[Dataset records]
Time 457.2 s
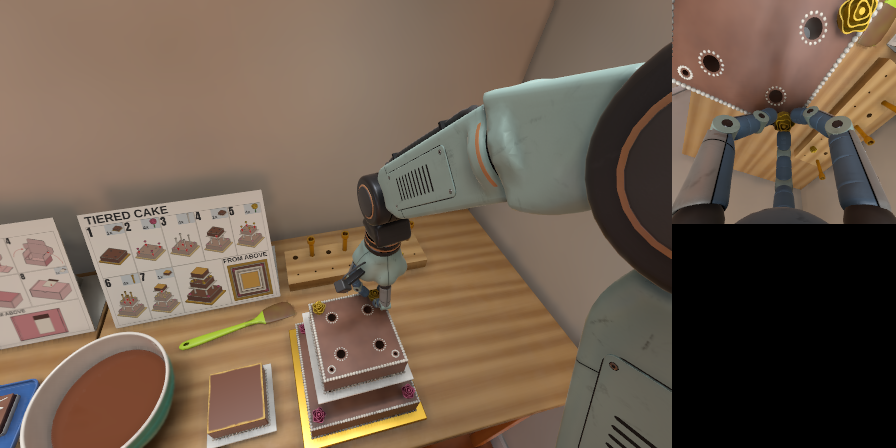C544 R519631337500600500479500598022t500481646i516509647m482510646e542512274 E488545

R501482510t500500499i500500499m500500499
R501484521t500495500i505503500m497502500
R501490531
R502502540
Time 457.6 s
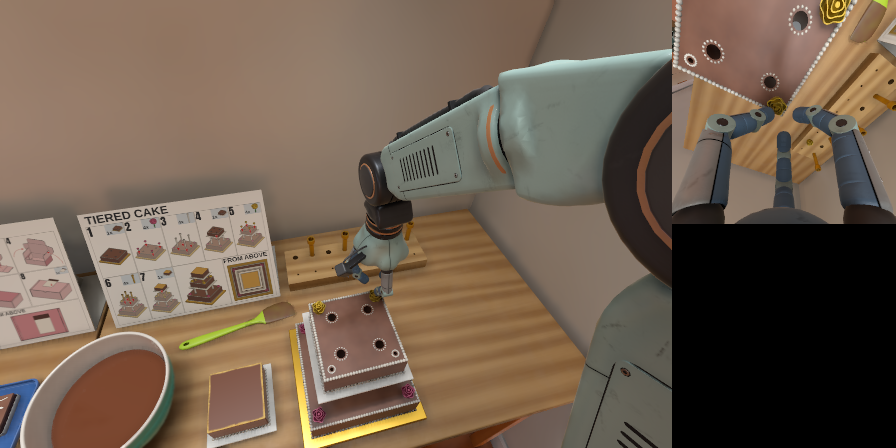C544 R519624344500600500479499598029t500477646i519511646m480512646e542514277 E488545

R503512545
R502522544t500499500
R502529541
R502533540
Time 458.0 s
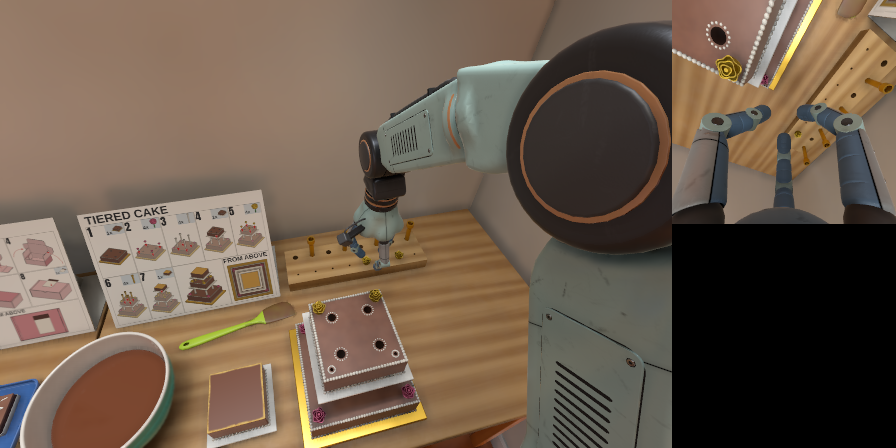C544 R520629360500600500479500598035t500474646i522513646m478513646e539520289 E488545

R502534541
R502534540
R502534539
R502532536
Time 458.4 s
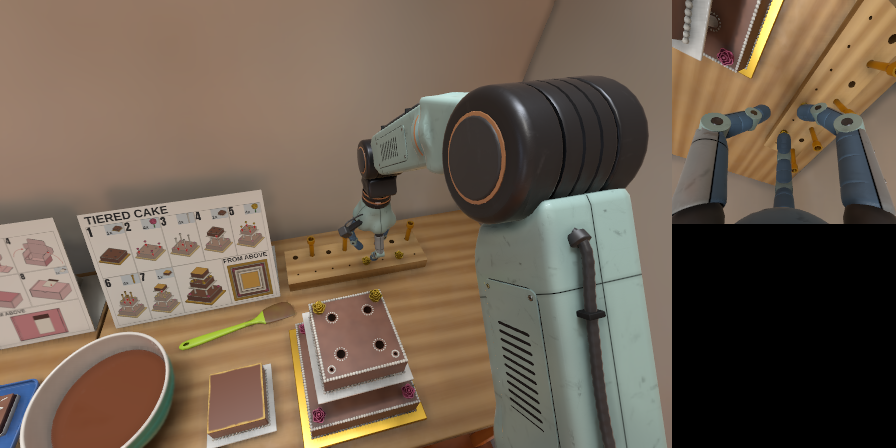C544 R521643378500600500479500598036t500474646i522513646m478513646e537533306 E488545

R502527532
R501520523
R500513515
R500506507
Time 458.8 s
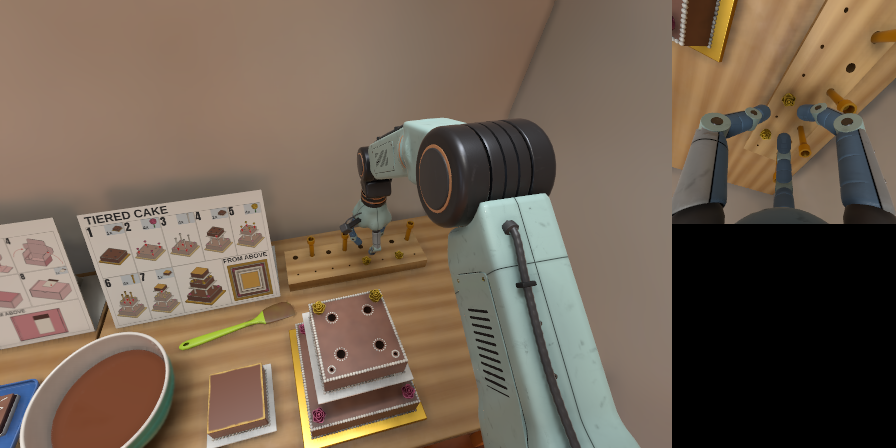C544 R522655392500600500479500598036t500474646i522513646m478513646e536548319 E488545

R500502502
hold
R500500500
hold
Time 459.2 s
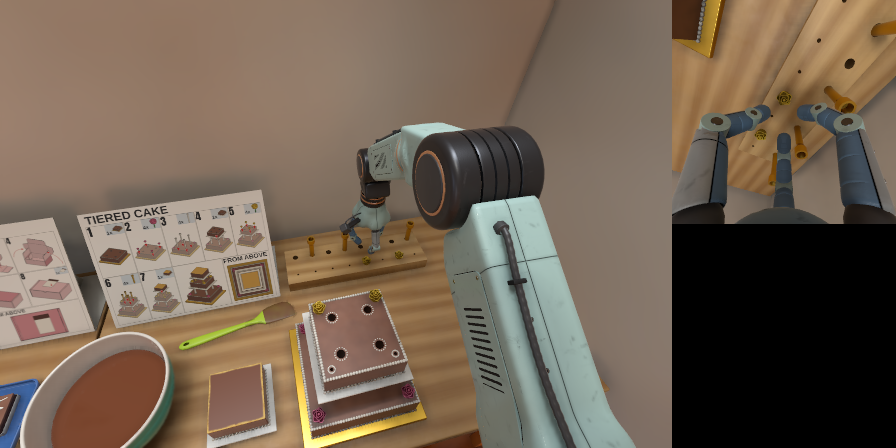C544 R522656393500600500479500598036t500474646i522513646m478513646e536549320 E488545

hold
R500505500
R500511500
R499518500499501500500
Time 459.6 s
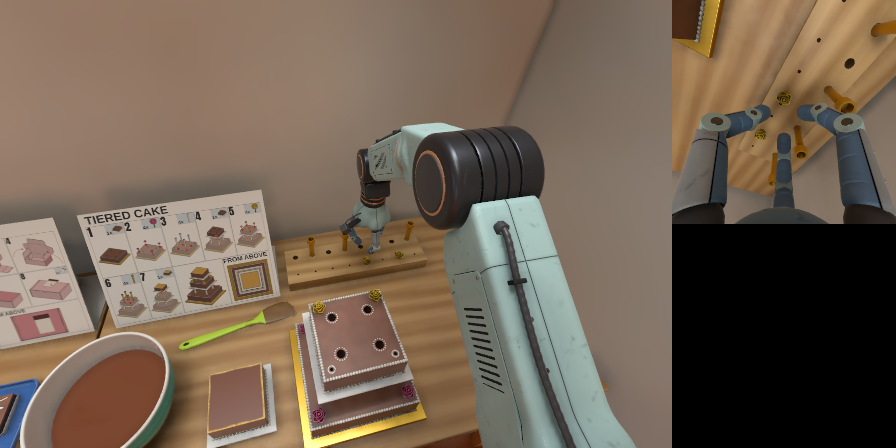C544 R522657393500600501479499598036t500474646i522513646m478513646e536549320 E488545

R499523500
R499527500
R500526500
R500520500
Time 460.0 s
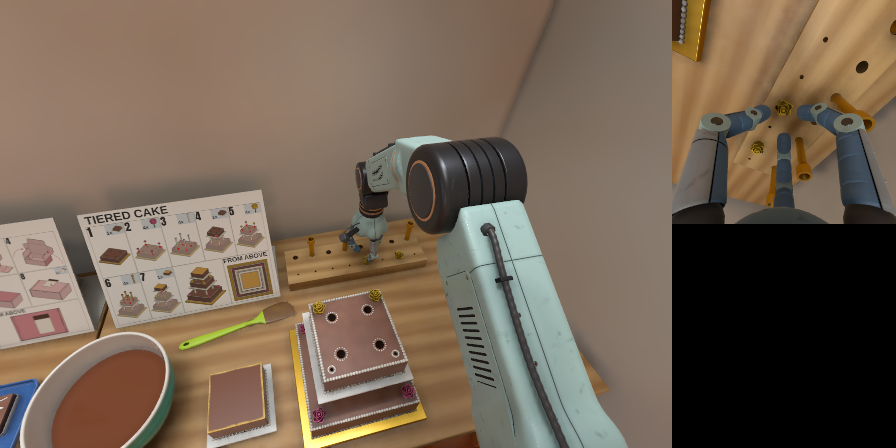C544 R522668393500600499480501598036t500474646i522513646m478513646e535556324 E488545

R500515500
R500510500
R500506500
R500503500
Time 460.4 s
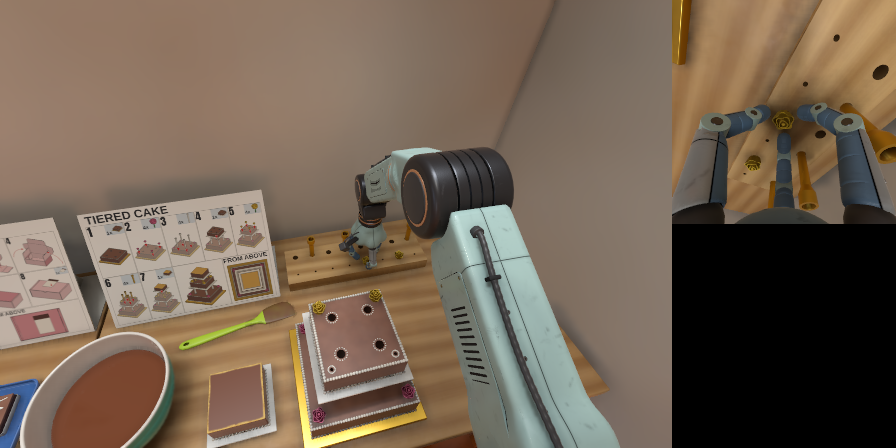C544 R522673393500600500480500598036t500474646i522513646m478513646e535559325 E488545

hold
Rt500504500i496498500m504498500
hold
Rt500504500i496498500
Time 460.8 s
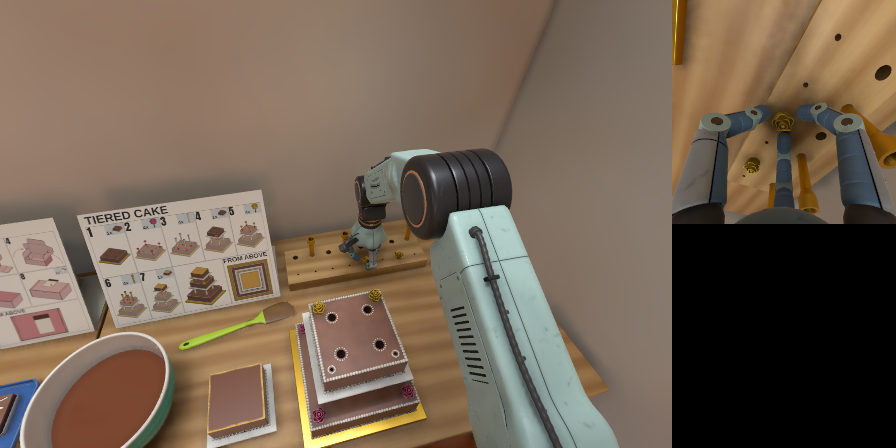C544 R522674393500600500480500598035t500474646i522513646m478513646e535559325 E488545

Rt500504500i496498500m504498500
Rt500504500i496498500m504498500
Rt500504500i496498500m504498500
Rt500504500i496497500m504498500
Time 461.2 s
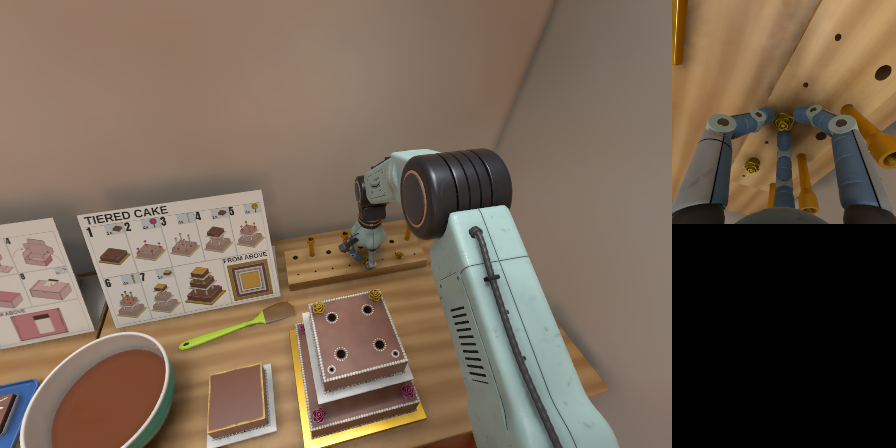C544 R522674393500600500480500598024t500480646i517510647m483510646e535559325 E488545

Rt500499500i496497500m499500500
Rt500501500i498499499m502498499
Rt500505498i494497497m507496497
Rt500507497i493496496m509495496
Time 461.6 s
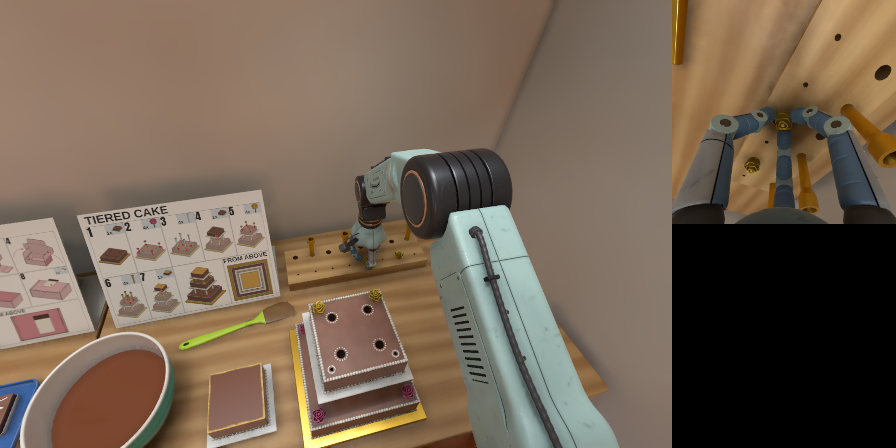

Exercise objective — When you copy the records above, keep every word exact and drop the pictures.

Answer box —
Time 457.2 s
C544 R519631337500600500479500598022t500481646i516509647m482510646e542512274 E488545

R501482510t500500499i500500499m500500499
R501484521t500495500i505503500m497502500
R501490531
R502502540
Time 457.6 s
C544 R519624344500600500479499598029t500477646i519511646m480512646e542514277 E488545

R503512545
R502522544t500499500
R502529541
R502533540
Time 458.0 s
C544 R520629360500600500479500598035t500474646i522513646m478513646e539520289 E488545

R502534541
R502534540
R502534539
R502532536
Time 458.4 s
C544 R521643378500600500479500598036t500474646i522513646m478513646e537533306 E488545

R502527532
R501520523
R500513515
R500506507
Time 458.8 s
C544 R522655392500600500479500598036t500474646i522513646m478513646e536548319 E488545

R500502502
hold
R500500500
hold
Time 459.2 s
C544 R522656393500600500479500598036t500474646i522513646m478513646e536549320 E488545

hold
R500505500
R500511500
R499518500499501500500
Time 459.6 s
C544 R522657393500600501479499598036t500474646i522513646m478513646e536549320 E488545

R499523500
R499527500
R500526500
R500520500
Time 460.0 s
C544 R522668393500600499480501598036t500474646i522513646m478513646e535556324 E488545

R500515500
R500510500
R500506500
R500503500
Time 460.4 s
C544 R522673393500600500480500598036t500474646i522513646m478513646e535559325 E488545

hold
Rt500504500i496498500m504498500
hold
Rt500504500i496498500
Time 460.8 s
C544 R522674393500600500480500598035t500474646i522513646m478513646e535559325 E488545

Rt500504500i496498500m504498500
Rt500504500i496498500m504498500
Rt500504500i496498500m504498500
Rt500504500i496497500m504498500
Time 461.2 s
C544 R522674393500600500480500598024t500480646i517510647m483510646e535559325 E488545

Rt500499500i496497500m499500500
Rt500501500i498499499m502498499
Rt500505498i494497497m507496497
Rt500507497i493496496m509495496
Time 461.6 s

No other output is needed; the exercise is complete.